I misinterpreted your use of “locally” to mean “sub-county”, sorry about that. I would say then, that all the data you want is already available, although not always in easily digestable form. As this continues, the data presentation will become more standardized, due to insurance, state, and CDC reporting guidelines becoming better defined. I have a friend who does insurance coding (at the meta level, as well as as some individual doctors) for major health systems, and she tells me that the insurance companies are changing on a daily basis right now in what they want, and what they send out. But it is starting to settle out.
And in particular, the hospital data is definitely there, and reasonably well presented by the major counties, and summarized well at the state level. It’s looking like with the added beds, and reopening of closed facilities, and the slowed growth rate of covid-19, that the Bay Area is not going to overwhelm it’s hospitals, unless we end up with a shortage of nurses, doctors, etc. due to them getting severely ill (and there are early signs that might happen, with a significant percentage catching covid-19 outside the health system, that is, from families or friends, or other close contact outside the hospitals).

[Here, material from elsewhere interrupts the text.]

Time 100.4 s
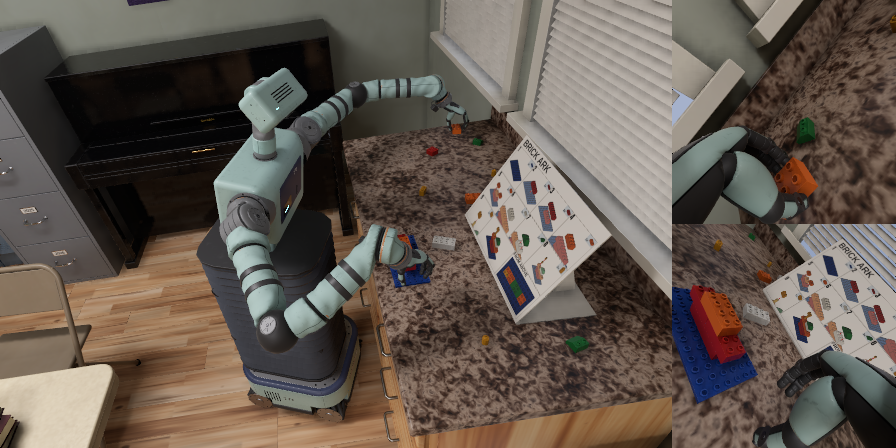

I don’t think interpreting the data even on a per-county basis makes a whole lot of sense, except as a way of evaluating different ways of handling issues. Regional (in terms of common movements of people, goods, presences of hospital systems) is probably more useful, and I think that’s why the Bay Area counties tried to standardize (at least at the 95% level) their requirements and recommendations. Clearly they are also trading info on how to present data (both internally and publicly).